Study after study across the political spectrum have shown that EITC is the single most effective government-sponsored poverty relief program that exists.
Ten thousand dollars is not going to put a Pennsylvanian through four years of college. But, like with the EITC boost for household costs, it can help to defray the expenses that go along with trying to get a degree: On-campus housing and food, books and other education costs that loom large even after student loans and scholarships pick up tuition costs.
More than that, Torsella points to the psychological effects of saving for college. Right now, only 8 percent of Pennsylvanians take advantage of the state’s 529 plans, a tax-free way to invest in college throughout a child’s life—and most of those, Torsella notes, are already families for whom college is within reach. According to research from The Center for Social Development, children with $1 to $499 in savings are four times more likely to enroll in college; those with over $500 are five times more likely to graduate than those with no savings. And having a savings account is an incentive to keep on saving. “If you can change that number of people going to college, it can make a big difference in the middle class, and start down the path towards evening the playing field,” Torsella says.

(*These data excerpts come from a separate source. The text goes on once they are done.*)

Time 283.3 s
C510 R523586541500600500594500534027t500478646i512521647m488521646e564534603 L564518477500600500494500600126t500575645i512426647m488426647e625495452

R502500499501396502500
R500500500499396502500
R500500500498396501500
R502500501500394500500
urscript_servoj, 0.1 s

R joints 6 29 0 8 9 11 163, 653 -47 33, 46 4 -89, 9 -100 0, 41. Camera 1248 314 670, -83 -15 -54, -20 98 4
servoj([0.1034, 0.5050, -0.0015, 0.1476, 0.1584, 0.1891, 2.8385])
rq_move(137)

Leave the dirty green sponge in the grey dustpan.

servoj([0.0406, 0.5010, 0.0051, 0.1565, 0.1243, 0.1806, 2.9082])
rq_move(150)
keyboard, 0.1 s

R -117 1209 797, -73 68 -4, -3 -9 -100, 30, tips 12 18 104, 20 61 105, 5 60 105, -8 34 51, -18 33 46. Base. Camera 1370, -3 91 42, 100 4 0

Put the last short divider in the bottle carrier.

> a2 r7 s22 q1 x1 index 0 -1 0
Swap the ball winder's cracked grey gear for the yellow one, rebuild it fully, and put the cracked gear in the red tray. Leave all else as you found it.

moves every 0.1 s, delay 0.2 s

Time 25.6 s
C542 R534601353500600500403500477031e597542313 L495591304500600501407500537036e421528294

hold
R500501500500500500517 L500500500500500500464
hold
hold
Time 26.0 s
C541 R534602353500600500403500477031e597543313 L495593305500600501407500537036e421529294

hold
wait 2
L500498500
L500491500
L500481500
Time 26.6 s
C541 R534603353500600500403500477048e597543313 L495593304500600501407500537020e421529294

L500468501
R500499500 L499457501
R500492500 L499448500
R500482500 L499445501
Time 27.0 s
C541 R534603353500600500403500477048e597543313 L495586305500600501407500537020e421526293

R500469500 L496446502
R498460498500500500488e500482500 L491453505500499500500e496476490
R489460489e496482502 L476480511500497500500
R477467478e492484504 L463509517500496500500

Keystone Scholars plants an idea in the mind: We are investing in your future, so you can invest in your future. It is also, perhaps, a signal of political hope. It’s rare these days for politics to be about kitchen table needs—things that affect real people’s ability to live their lives, beyond border walls, or federal indictments, or who can to do what with their bodies and their health. Torsella ran for office with a concrete idea to raise people’s prospects; he proved the idea could work, and got support from both sides of the aisle to make it happen. Now, more Pennsylvanians have more opportunity for a slice of a real future. It is the way government is supposed to work—for the people, not in opposition to them.
“We can find ways to come together on these sorts of fixes,” Torsella says. “We just need to be innovative and creative about it.”